The initiation worked but when I started the analysis I got the following error:


---- This analysis has been done using snakePipes version 2.7.3 ----
Sample sheet found and header is ok!
Building DAG of jobs...
InputFunctionException in line 164 of /scratch/tgeorgom/mamba/snakePipes_devel/lib/python3.11/site-packages/snakePipes/shared/rules/ChIP_peak_calling_spikein.snakefile:
Error:
  TypeError: can only concatenate str (not "bool") to str
Wildcards:
  group=DMSO_POLII
Traceback:
  File "/scratch/tgeorgom/mamba/snakePipes_devel/lib/python3.11/site-packages/snakePipes/shared/rules/ChIP_peak_calling_spikein.snakefile", line 167, in <lambda>
  File "/scratch/tgeorgom/mamba/snakePipes_devel/lib/python3.11/site-packages/snakePipes/shared/rules/ChIP_peak_calling_spikein.snakefile", line 167, in <listcomp>

 Spikein genome detected - at least one spikeIn chromosome found with extention _spikein .

The command I used is:

ChIP-seq -d /scratch/tgeorgom/AP04/ --useSpikeInForNorm --getSizeFactorsFrom genome --peakCaller Genrich --peakCallerOptions "-y -a 1 -e chrM,chrY -q 0.01" --sampleSheet /scratch/tgeorgom/AP04/PolII.tsv --windowSize 500 --plotFormat "pdf"  mm10_gencodeM19_spikesTEST /scratch/tgeorgom/AP04/PolII_ChIPtype_all.yalm
katsikora commented 11 months ago

Hmm, this looks like the error you originally reported.
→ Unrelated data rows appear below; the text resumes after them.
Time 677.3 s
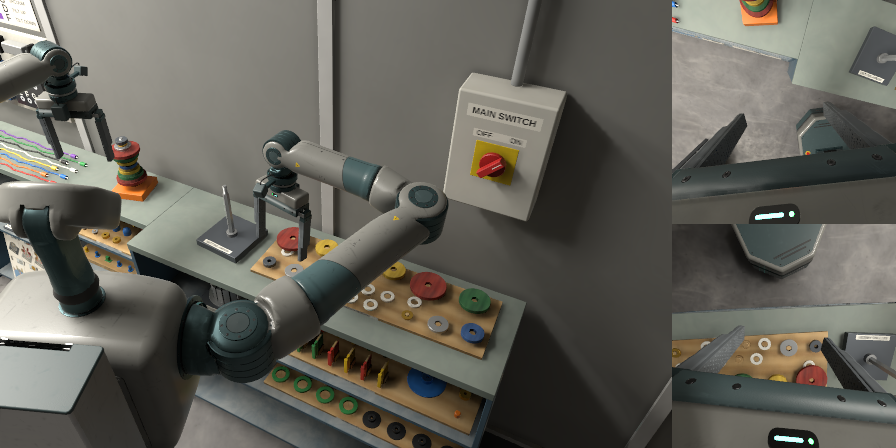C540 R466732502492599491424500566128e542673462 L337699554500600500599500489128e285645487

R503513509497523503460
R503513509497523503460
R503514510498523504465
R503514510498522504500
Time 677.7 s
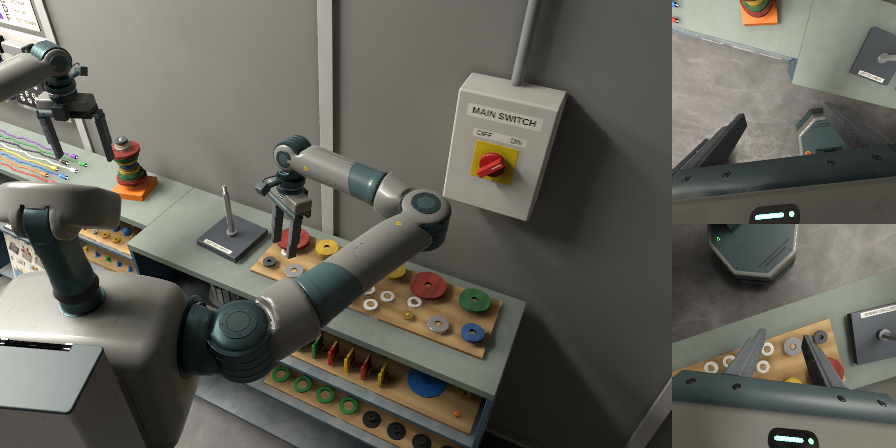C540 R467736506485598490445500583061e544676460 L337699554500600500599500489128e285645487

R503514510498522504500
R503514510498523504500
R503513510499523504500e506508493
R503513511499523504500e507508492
katsikora commented 11 months ago
cp -r /scratch/tgeorgom/mamba/snakePipes/lib/python3.11/site-packages/snakePipes/shared/*  /scratch/tgeorgom/mamba/snakePipes_devel/lib/python3.11/site-packages/snakePipes/shared/

I think this might have overwritten the changes I made to the Genrich rule in the develop branch.

katsikora commented 7 months ago

The fix is now part of snakePipes 2.8.0, 2.8.1.